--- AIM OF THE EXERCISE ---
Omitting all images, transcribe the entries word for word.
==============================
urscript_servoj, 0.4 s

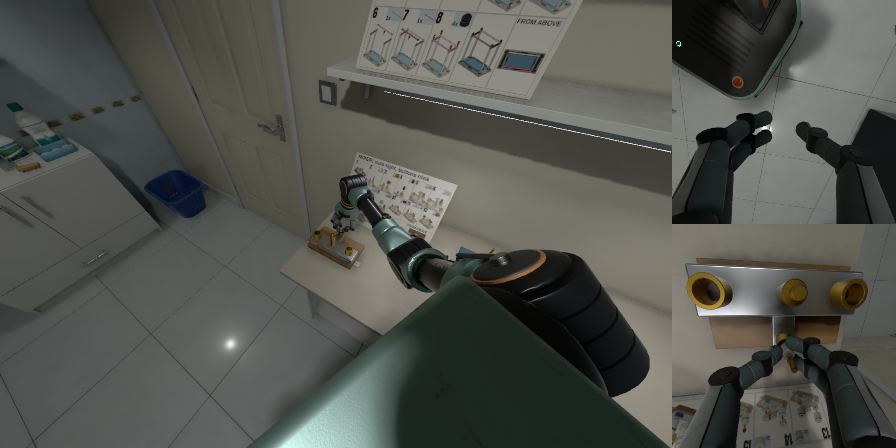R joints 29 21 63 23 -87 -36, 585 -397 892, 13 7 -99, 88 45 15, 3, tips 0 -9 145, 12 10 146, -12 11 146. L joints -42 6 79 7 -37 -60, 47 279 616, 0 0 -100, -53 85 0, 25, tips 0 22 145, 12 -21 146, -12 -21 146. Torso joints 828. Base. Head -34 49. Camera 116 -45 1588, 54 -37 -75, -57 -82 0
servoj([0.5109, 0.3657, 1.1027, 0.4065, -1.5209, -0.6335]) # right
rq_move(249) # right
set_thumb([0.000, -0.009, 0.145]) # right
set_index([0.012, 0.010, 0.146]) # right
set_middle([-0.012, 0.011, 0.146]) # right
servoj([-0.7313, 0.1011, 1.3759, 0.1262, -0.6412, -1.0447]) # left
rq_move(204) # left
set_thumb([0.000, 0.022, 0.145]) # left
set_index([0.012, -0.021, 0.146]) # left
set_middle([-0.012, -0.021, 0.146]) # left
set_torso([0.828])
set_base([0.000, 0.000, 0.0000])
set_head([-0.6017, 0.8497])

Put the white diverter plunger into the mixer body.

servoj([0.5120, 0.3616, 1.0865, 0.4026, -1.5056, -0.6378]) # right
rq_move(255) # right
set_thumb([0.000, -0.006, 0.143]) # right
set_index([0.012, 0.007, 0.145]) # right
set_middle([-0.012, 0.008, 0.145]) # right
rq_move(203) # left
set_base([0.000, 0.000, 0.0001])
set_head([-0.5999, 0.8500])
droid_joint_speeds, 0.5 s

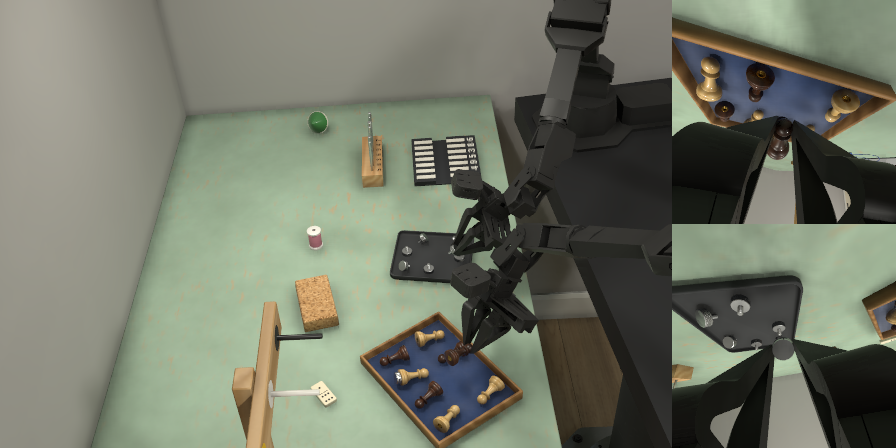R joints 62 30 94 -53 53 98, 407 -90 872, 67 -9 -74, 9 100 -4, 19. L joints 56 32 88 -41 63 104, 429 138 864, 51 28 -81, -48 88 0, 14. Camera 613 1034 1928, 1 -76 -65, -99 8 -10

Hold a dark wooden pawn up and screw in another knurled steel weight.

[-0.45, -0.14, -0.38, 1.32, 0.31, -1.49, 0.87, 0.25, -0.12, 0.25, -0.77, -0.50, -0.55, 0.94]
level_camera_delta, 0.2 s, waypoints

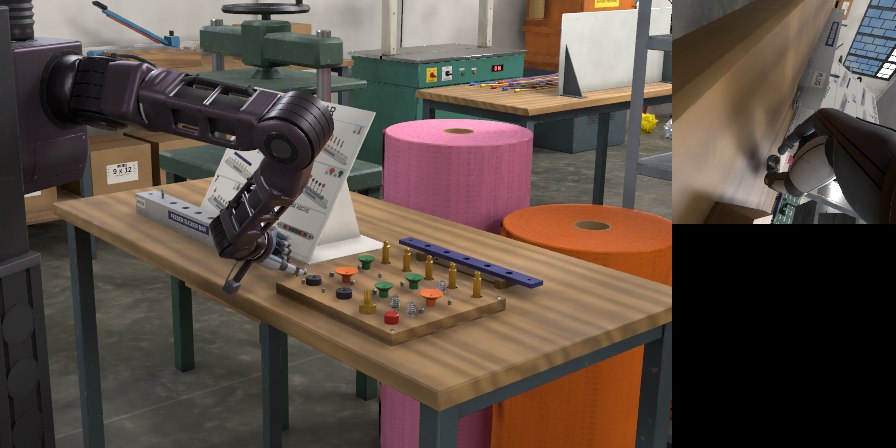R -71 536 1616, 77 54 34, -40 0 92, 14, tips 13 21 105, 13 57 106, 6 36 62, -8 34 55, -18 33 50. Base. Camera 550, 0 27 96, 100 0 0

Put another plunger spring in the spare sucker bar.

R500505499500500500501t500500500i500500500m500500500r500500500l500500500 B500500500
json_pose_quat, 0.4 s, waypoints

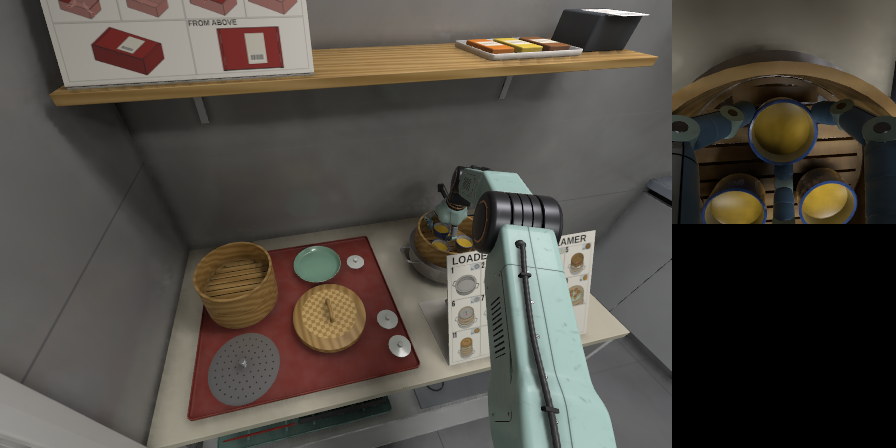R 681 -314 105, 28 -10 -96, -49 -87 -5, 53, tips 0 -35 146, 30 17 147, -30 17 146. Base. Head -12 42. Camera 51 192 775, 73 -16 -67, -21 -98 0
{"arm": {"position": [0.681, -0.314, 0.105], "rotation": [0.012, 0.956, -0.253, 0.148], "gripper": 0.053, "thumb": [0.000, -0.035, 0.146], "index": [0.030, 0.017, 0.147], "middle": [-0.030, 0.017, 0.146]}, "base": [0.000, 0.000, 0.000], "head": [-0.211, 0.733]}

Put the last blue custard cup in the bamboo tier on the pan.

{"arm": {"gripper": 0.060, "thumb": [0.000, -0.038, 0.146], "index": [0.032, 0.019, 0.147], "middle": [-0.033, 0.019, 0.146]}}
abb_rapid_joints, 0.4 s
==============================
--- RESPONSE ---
urscript_servoj, 0.4 s

R joints 29 21 63 23 -87 -36, 585 -397 892, 13 7 -99, 88 45 15, 3, tips 0 -9 145, 12 10 146, -12 11 146. L joints -42 6 79 7 -37 -60, 47 279 616, 0 0 -100, -53 85 0, 25, tips 0 22 145, 12 -21 146, -12 -21 146. Torso joints 828. Base. Head -34 49. Camera 116 -45 1588, 54 -37 -75, -57 -82 0
servoj([0.5109, 0.3657, 1.1027, 0.4065, -1.5209, -0.6335]) # right
rq_move(249) # right
set_thumb([0.000, -0.009, 0.145]) # right
set_index([0.012, 0.010, 0.146]) # right
set_middle([-0.012, 0.011, 0.146]) # right
servoj([-0.7313, 0.1011, 1.3759, 0.1262, -0.6412, -1.0447]) # left
rq_move(204) # left
set_thumb([0.000, 0.022, 0.145]) # left
set_index([0.012, -0.021, 0.146]) # left
set_middle([-0.012, -0.021, 0.146]) # left
set_torso([0.828])
set_base([0.000, 0.000, 0.0000])
set_head([-0.6017, 0.8497])

Put the white diverter plunger into the mixer body.

servoj([0.5120, 0.3616, 1.0865, 0.4026, -1.5056, -0.6378]) # right
rq_move(255) # right
set_thumb([0.000, -0.006, 0.143]) # right
set_index([0.012, 0.007, 0.145]) # right
set_middle([-0.012, 0.008, 0.145]) # right
rq_move(203) # left
set_base([0.000, 0.000, 0.0001])
set_head([-0.5999, 0.8500])
droid_joint_speeds, 0.5 s

R joints 62 30 94 -53 53 98, 407 -90 872, 67 -9 -74, 9 100 -4, 19. L joints 56 32 88 -41 63 104, 429 138 864, 51 28 -81, -48 88 0, 14. Camera 613 1034 1928, 1 -76 -65, -99 8 -10

Hold a dark wooden pawn up and screw in another knurled steel weight.

[-0.45, -0.14, -0.38, 1.32, 0.31, -1.49, 0.87, 0.25, -0.12, 0.25, -0.77, -0.50, -0.55, 0.94]
level_camera_delta, 0.2 s, waypoints

R -71 536 1616, 77 54 34, -40 0 92, 14, tips 13 21 105, 13 57 106, 6 36 62, -8 34 55, -18 33 50. Base. Camera 550, 0 27 96, 100 0 0

Put another plunger spring in the spare sucker bar.

R500505499500500500501t500500500i500500500m500500500r500500500l500500500 B500500500
json_pose_quat, 0.4 s, waypoints

R 681 -314 105, 28 -10 -96, -49 -87 -5, 53, tips 0 -35 146, 30 17 147, -30 17 146. Base. Head -12 42. Camera 51 192 775, 73 -16 -67, -21 -98 0
{"arm": {"position": [0.681, -0.314, 0.105], "rotation": [0.012, 0.956, -0.253, 0.148], "gripper": 0.053, "thumb": [0.000, -0.035, 0.146], "index": [0.030, 0.017, 0.147], "middle": [-0.030, 0.017, 0.146]}, "base": [0.000, 0.000, 0.000], "head": [-0.211, 0.733]}

Put the last blue custard cup in the bamboo tier on the pan.

{"arm": {"gripper": 0.060, "thumb": [0.000, -0.038, 0.146], "index": [0.032, 0.019, 0.147], "middle": [-0.033, 0.019, 0.146]}}
abb_rapid_joints, 0.4 s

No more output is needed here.